— Когда я вошел, ты была целиком поглощена своими занятиями. Быть может, лучше даже сказать — зачарована. Настолько, что даже не слышала моих шагов.
Линдсей никак не могла понять, отчего виконт так неотступно преследует ее — этот светский лев, которому, по словам камеристки, «стоит лишь захотеть, как любая леди вмиг становится его рабыней, но он их всех быстро бросает». Так отчего же ему вдруг понадобилась именно она?
— Я потревожил тебя, Линдсей? Сердце ее стучало все чаще и чаще.
— Боюсь, это я потревожила вас, милорд. — В ней все сильнее крепло странное ощущение, будто он полностью поработил ее. — Ведь вы пришли сюда искать одиночества.
— Я пришел сюда, мое милое невинное создание, в надежде провести наедине с тобой хоть пару минут. И узнав, что ты уже удалилась к себе, очень огорчился.
— А как… — Линдсей охватила дрожь. — Слуги уже легли, милорд. Как вы попали в дом?
Эдвард пожал плечами, и девушка различила в темноте, что он улыбается.
— У меня есть свой ключ. Тетя хочет, чтобы я приходил и уходил, когда вздумаю. И сдается мне, я буду пользоваться этим правом очень часто — по крайней мере до тех пор, пока мы не поженимся, и, чтобы найти тебя, мне достаточно будет просто отворить дверь собственного дома.
Удары пульса в висках девушки казались ей барабанной дробью.
— Милорд, — она едва могла шептать — не то что говорить, — мне кажется, такое поведение не слишком разумно.
— Такое поведение? — ухмыльнулся виконт. — А какое, собственно?

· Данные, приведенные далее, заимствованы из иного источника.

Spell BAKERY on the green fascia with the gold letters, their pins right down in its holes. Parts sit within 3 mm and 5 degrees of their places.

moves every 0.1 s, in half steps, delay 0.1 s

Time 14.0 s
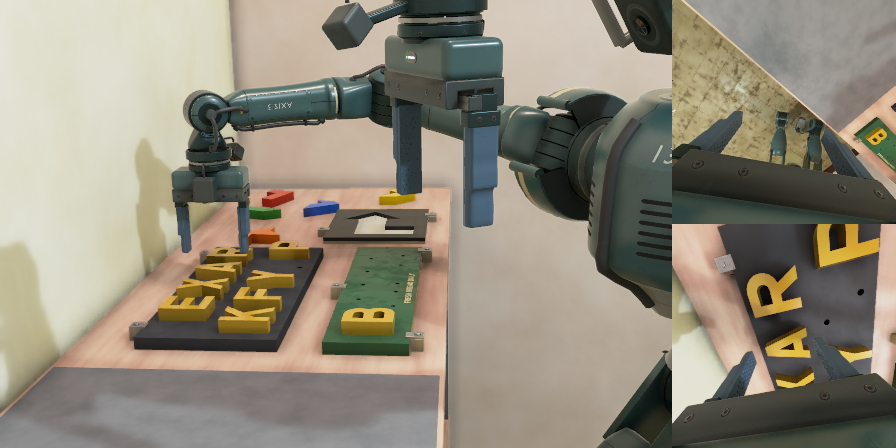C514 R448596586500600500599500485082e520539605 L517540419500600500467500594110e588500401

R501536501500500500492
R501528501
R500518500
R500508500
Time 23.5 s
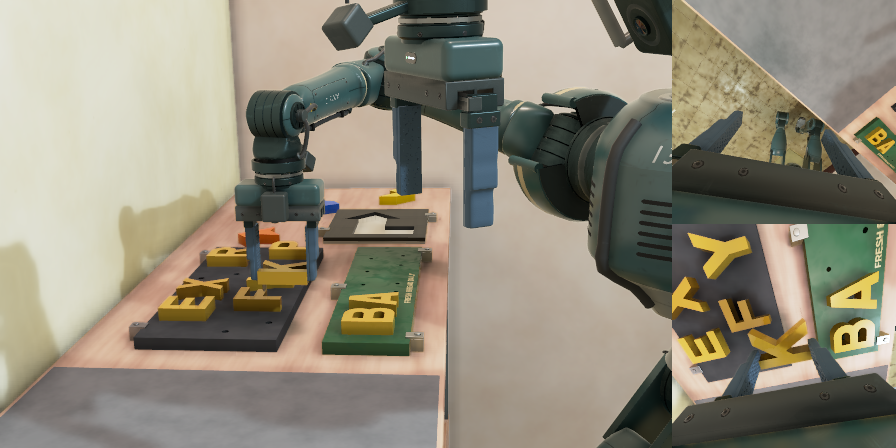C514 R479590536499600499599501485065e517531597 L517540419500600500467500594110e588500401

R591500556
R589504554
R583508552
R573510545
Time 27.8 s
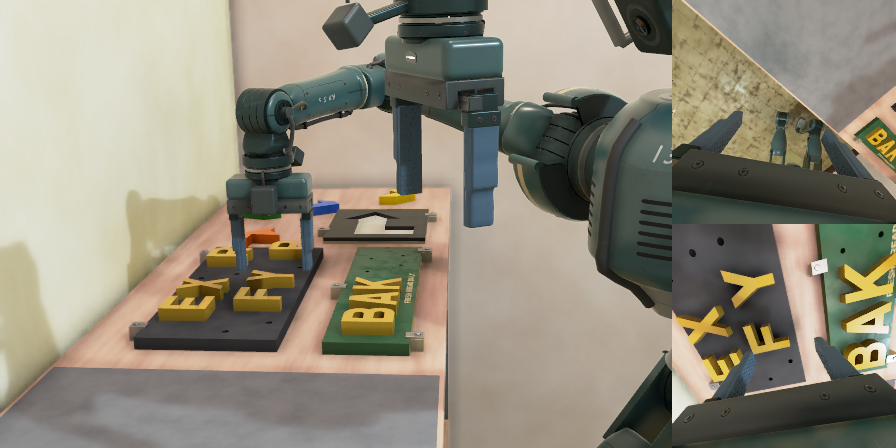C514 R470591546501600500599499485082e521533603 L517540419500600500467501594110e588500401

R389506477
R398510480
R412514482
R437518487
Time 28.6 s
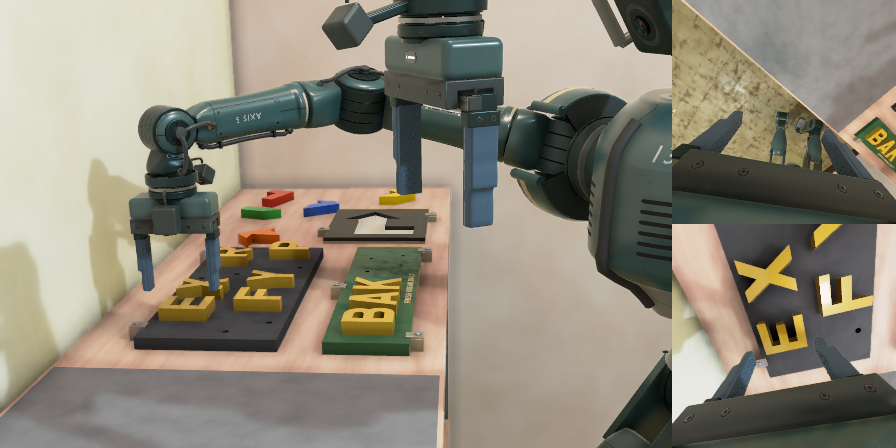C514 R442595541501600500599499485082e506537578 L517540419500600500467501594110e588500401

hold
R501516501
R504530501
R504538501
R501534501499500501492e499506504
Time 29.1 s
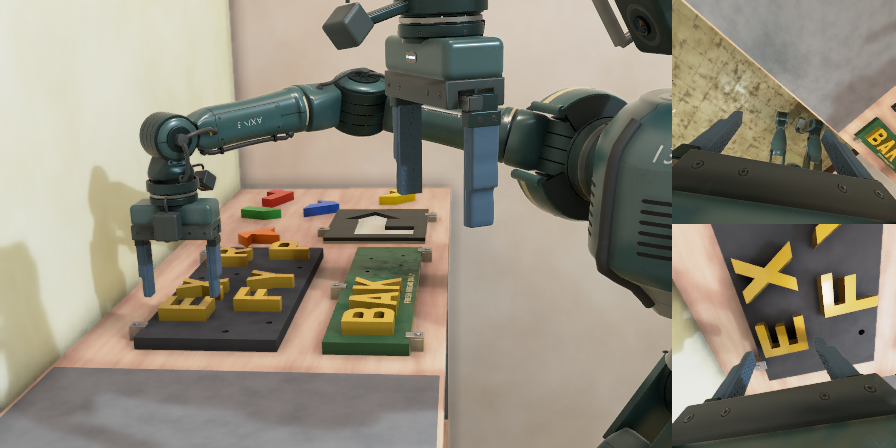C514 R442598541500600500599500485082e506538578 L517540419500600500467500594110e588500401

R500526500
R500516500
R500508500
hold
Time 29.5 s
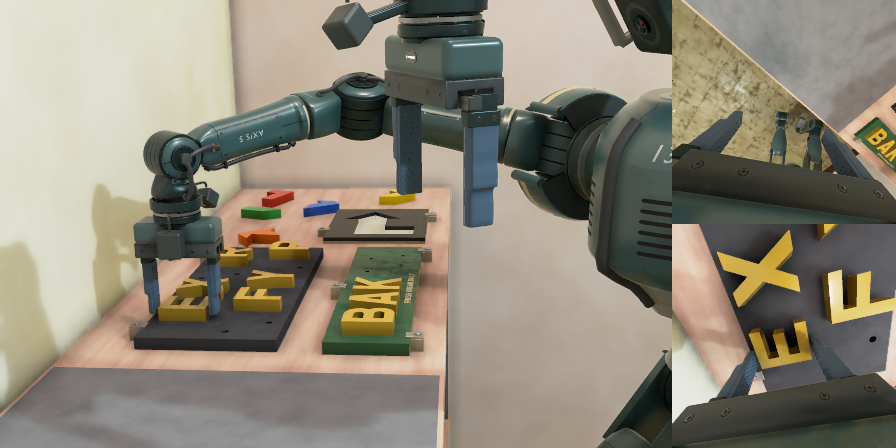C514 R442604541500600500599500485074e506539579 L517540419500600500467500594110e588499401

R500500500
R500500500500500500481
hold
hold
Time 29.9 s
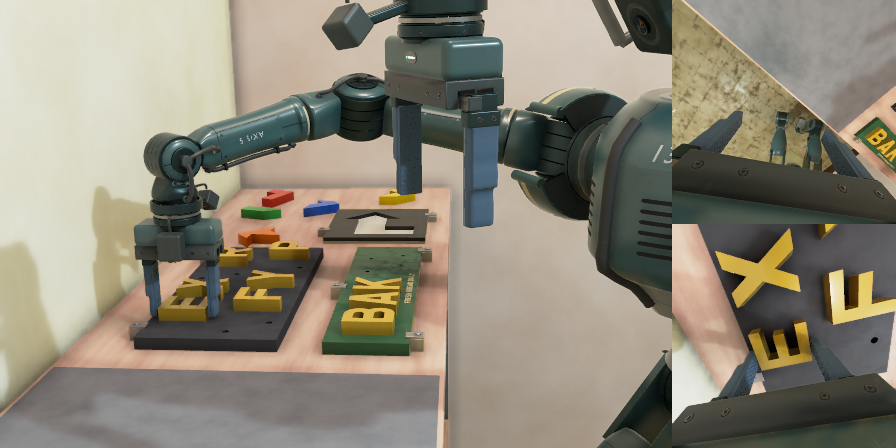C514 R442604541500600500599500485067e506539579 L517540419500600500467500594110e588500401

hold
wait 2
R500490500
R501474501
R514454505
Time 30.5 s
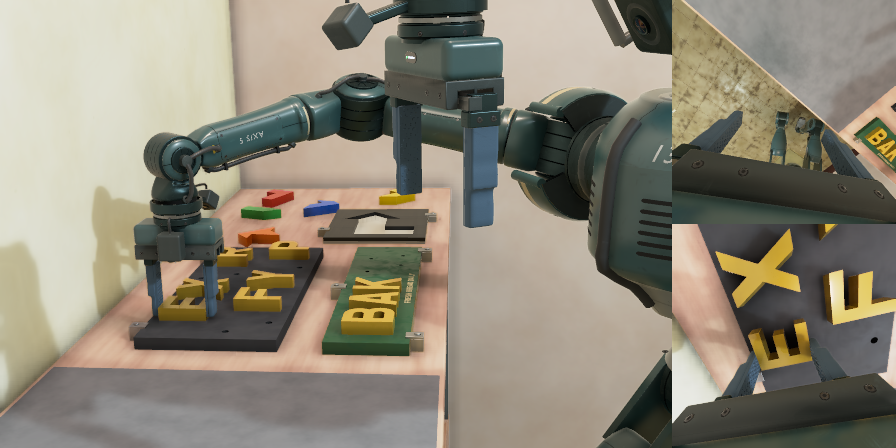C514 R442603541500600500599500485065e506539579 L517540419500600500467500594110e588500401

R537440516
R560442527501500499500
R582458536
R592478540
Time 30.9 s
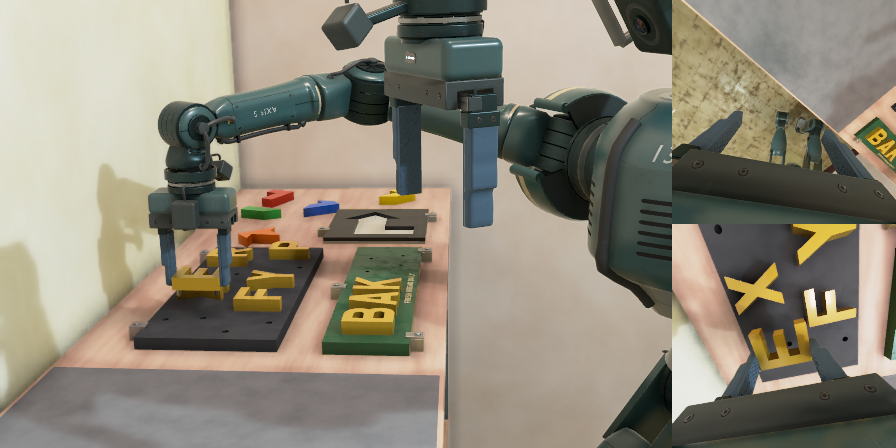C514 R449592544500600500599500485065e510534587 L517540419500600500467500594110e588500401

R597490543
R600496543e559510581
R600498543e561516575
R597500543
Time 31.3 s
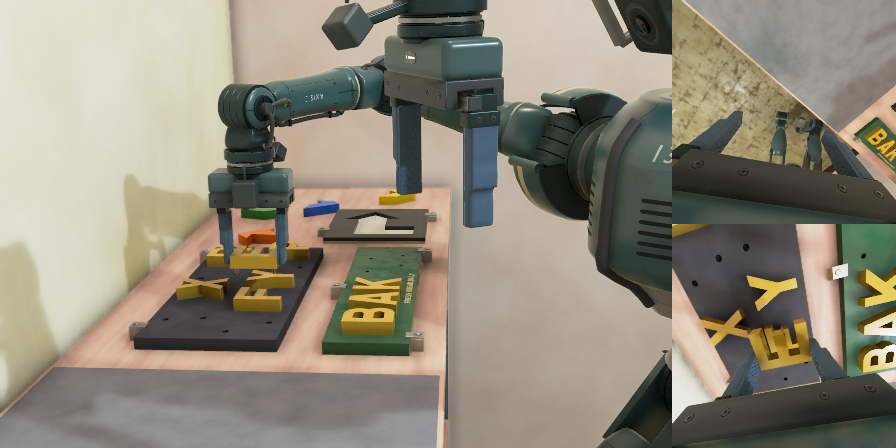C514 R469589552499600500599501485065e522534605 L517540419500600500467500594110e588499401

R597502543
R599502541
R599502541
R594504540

Теперь он стоял почти вплотную к девушке, широко расставив ноги и уперев руки в бока. Шейного платка на нем не было, ворот рубашки распахнут. Линдсей неожиданно подумала, что другие мужчины должны не только бояться его, но и завидовать — ведь ему не требовалось никаких ухищрений, чтобы показать себя в наилучшем свете. Он и так обладал великолепной фигурой.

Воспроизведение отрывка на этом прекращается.